Dat Suriname zich op economisch vlak in zwaar weer bevindt, is geen geheim.
De samenwerking met het Internationaal Monetair Fonds (IMF), de torenhoge schulden, stijgende valutakoersen, inflatie, en de almaar duurdere producten in de winkels hebben diepe sporen nagelaten in het dagelijks leven van burgers.
Toch heeft president Chan Santokhi, boegbeeld van de Vooruitstrevende Hervormingspartij (VHP), bij de verkiezingen van 25 mei laten zien dat hij ondanks alles de populairste politicus van het land blijft.
Met maar liefst 39.715 stemmen voert Santokhi de lijst aan van individuele stemmen. Dat is opmerkelijk. Want wie afgaat op de publieke onvrede over het beleid van zijn regering, had misschien een veel grotere klap verwacht.

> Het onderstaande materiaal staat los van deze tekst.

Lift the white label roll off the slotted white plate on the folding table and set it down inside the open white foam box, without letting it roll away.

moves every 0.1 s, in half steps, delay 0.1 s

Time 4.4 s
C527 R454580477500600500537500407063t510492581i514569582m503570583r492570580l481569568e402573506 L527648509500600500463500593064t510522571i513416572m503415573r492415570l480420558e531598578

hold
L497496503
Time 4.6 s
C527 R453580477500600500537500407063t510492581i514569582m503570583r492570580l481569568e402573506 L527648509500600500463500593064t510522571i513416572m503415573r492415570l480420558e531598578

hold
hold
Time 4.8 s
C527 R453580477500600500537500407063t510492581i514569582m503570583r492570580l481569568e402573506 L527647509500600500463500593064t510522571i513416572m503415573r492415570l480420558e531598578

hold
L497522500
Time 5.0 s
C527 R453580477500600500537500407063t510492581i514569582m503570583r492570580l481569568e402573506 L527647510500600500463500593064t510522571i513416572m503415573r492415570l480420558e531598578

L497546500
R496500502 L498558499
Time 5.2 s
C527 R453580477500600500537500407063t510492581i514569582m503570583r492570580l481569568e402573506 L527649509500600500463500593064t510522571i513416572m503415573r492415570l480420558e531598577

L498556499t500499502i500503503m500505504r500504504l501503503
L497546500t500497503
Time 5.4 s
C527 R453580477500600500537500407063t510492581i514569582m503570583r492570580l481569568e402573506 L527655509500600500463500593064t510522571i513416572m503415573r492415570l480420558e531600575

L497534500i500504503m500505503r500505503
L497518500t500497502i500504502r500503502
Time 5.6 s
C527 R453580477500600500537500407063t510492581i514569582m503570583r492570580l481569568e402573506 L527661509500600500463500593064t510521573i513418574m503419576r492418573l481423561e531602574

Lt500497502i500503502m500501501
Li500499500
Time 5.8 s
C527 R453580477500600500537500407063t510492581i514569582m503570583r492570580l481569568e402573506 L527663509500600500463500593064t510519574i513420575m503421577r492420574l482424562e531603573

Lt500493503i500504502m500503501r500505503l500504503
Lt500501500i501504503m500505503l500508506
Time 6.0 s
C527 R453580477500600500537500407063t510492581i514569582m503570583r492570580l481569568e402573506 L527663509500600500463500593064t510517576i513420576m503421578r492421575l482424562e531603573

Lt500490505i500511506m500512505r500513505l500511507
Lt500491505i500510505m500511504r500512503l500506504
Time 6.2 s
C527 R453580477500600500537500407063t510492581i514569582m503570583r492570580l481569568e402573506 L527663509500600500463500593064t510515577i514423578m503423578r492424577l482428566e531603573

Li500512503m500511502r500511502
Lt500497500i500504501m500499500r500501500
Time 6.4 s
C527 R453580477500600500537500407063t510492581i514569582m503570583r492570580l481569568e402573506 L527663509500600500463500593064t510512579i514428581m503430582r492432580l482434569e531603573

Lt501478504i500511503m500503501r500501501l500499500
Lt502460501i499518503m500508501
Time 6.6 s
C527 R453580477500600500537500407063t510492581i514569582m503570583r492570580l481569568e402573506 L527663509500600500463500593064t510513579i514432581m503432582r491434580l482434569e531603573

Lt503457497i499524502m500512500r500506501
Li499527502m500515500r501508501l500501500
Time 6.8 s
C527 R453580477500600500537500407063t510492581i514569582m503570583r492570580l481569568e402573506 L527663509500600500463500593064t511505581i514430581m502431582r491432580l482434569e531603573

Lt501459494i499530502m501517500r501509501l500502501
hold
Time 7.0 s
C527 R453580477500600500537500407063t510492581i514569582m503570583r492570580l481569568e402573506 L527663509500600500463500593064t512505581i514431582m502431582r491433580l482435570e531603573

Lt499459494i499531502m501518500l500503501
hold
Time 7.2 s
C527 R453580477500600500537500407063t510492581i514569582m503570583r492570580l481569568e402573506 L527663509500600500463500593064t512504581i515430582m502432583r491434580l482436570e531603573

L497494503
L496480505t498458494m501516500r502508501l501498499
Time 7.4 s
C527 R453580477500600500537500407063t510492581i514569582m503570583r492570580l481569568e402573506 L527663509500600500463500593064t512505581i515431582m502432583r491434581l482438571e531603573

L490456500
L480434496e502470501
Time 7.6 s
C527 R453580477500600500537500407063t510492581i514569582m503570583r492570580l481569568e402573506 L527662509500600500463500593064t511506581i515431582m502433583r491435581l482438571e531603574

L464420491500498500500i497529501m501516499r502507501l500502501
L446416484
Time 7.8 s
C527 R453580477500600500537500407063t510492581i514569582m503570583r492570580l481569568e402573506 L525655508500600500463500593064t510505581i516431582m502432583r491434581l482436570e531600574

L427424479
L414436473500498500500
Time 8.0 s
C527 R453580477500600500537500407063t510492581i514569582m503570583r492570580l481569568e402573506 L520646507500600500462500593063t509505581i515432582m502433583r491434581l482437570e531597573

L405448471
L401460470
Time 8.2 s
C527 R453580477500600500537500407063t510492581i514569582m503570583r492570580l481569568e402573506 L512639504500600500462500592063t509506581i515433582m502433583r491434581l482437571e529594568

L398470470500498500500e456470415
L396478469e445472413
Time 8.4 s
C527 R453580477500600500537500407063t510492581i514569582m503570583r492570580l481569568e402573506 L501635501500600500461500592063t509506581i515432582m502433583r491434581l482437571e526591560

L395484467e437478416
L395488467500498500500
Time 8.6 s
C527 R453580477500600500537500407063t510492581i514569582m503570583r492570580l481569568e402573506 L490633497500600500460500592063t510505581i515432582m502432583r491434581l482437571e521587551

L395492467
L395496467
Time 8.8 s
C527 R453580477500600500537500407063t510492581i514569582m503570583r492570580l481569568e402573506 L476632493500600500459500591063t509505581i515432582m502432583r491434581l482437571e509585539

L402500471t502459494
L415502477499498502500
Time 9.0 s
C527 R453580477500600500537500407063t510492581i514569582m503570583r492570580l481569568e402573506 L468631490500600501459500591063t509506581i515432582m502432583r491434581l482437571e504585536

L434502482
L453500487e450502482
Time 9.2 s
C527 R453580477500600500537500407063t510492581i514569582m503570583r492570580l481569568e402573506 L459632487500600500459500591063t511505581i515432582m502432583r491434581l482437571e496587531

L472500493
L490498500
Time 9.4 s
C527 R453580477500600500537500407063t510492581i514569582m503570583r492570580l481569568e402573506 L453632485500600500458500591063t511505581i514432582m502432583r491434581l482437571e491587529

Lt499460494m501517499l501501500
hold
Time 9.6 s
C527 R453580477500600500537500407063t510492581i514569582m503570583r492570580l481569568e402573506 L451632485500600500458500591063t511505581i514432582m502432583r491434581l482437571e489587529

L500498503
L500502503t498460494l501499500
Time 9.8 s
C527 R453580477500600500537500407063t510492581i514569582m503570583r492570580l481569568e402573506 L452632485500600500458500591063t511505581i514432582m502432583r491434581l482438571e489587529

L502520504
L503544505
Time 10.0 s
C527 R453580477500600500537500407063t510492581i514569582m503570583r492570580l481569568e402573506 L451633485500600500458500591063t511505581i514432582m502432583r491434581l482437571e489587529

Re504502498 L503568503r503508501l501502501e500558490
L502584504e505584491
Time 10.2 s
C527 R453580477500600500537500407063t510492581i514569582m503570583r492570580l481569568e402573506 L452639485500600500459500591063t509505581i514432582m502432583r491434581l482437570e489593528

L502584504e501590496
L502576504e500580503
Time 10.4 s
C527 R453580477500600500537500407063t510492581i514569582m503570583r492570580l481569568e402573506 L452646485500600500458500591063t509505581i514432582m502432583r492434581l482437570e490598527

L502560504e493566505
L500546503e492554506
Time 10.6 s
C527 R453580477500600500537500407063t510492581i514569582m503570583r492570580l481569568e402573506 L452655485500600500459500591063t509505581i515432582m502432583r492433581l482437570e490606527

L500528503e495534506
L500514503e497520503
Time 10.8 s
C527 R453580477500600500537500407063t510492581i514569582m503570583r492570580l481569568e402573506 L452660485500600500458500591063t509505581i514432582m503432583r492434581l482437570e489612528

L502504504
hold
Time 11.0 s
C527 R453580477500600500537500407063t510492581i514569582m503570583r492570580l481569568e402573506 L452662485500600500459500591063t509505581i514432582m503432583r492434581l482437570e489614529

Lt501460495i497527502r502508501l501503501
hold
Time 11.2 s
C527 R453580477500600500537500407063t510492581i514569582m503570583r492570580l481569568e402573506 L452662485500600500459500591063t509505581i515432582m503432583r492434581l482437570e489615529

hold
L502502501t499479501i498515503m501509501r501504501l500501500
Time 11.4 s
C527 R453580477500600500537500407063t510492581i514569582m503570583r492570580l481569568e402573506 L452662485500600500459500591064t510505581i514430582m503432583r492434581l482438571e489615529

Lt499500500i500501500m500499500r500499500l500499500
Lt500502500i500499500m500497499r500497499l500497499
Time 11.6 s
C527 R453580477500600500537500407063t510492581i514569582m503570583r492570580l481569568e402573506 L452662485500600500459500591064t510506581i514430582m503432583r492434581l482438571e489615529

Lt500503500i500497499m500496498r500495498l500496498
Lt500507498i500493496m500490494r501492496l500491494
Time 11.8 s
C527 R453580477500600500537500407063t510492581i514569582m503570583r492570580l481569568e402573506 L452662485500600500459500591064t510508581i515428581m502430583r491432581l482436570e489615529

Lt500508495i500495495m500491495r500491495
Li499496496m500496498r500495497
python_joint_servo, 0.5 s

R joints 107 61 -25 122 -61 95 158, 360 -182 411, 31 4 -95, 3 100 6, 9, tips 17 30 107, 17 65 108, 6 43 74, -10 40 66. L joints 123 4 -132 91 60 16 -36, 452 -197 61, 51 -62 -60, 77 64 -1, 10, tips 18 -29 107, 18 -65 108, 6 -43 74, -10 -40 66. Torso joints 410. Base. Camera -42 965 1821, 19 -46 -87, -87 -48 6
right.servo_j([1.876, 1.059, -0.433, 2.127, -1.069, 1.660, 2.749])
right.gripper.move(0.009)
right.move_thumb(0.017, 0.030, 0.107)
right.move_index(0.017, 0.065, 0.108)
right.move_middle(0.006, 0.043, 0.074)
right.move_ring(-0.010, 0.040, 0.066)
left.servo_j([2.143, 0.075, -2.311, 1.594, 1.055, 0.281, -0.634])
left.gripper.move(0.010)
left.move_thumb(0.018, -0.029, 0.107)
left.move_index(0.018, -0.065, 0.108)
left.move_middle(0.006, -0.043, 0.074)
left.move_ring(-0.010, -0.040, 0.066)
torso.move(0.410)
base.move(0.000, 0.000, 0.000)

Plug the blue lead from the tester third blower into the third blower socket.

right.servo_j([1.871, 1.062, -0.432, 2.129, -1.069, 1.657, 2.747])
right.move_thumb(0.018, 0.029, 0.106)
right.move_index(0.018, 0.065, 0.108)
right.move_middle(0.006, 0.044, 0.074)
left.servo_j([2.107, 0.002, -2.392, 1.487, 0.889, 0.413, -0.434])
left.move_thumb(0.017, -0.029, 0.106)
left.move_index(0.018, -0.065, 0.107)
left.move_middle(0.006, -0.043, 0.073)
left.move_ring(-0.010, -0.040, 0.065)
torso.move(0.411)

Zijn partij verloor dan ook wel drie zetels, van 20 naar 17. Maar dat is een veel minder grote terugval dan voorspeld door analisten en tegenstanders. Sommigen gingen er zelfs van uit dat de VHP zou terugvallen naar tien zetels of minder. Dat is dus niet gebeurd.
Vertrouwen in leiderschap, ondanks alles?
De populariteit van Santokhi onderstreept een interessante paradox. Hoe is het mogelijk dat een president, onder wiens bewind de economische malaise zich heeft verdiept, tóch het vertrouwen krijgt van tienduizenden burgers?
Het antwoord ligt wellicht in de perceptie van leiderschap. Ondanks de harde maatregelen, zien veel kiezers Santokhi misschien nog steeds als een stabiele, rationele en internationaal geaccepteerde leider — een man die in moeilijke tijden tenminste koers probeert te houden.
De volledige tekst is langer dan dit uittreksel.